NASA Stalwart Rover Opportunity Has Completed Matijevic Hill Observations

By Nick Venable | 7 years ago

I can’t tell you how many things I’ve owned that didn’t last nine years without malfunctioning in at least one way. Yet the Opportunity rover is still going as strong as it ever was, proving to be one of the most cost-effective tools ever built, lasting 36 times longer than the original three-month mission.

NASA reported Opportunity is finished with its latest duty, a complete circuit around the Matijevic Hill that sits on the Western rim of the spacious Endeavor crater, itself 14 miles in diameter. Opportunity took a counterclockwise route around Matijevic Hill, named for Jacob Matijevic, who for years was the engineering team leader behind the Spirit and Opportunity rovers. Opportunity drove about 1,169 feet around the hill, bringing its total amount of martian drive time a mere 22 miles. Sounds like daily traffic down I-10.

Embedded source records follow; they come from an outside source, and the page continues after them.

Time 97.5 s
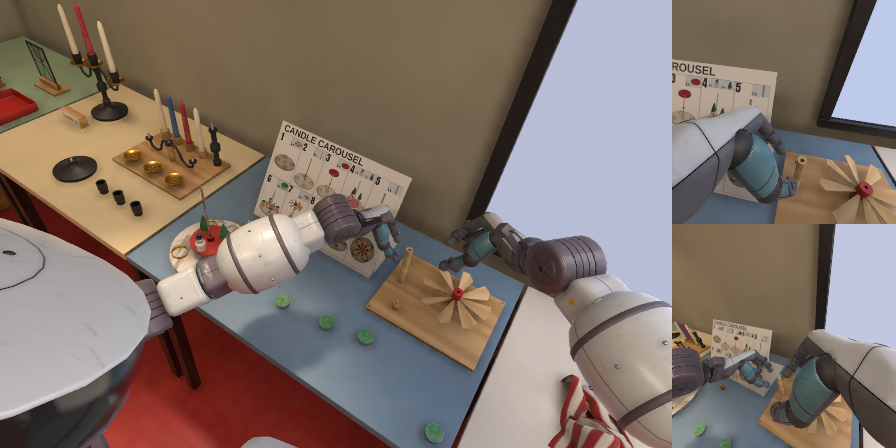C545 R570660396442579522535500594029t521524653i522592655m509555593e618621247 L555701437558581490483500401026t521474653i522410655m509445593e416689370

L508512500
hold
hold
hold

“If you are a geologist studying a site like this, one of the first things you do is walk the outcrop, and that’s what we’ve done with Opportunity,” explains Steve Squyres, the mission’s principal investigator out of Cornell University. This specific site was chosen years earlier due to orbiting spacecraft detecting traces of clay minerals nearby. Clay forms under the wet, non-acidic conditions that are favorable for producing life, though it will probably be a while before anything of that nature is determined.

The Endeavor Crater was formed over three billion years ago, as a result of some catastrophic impact from an unknown celestial body. Rocks from deep within the Earth were pushed outward to form the surrounding rim, and may have been further altered by environmental changes. Finding the roundabout age of the outcrops will help form a basis of environmental history for the area.

The two main areas of interest are “Whitewater Lake” and “Kirkwood,” which both sound like marginally exciting sci-fi mystery dramas. Whitewater Lake is an area of light-toned material believed to possibly contain clay. Kirkwood is notable for containing the Squyres-coined “newberries,” small spheres with composition, distribution, and structure that differ from other iron-rich spherules, usually called blueberries. While rock-solid information about either of these two is far off, but NASA scientists can now begin to systemize how they’ll go about processing all the information.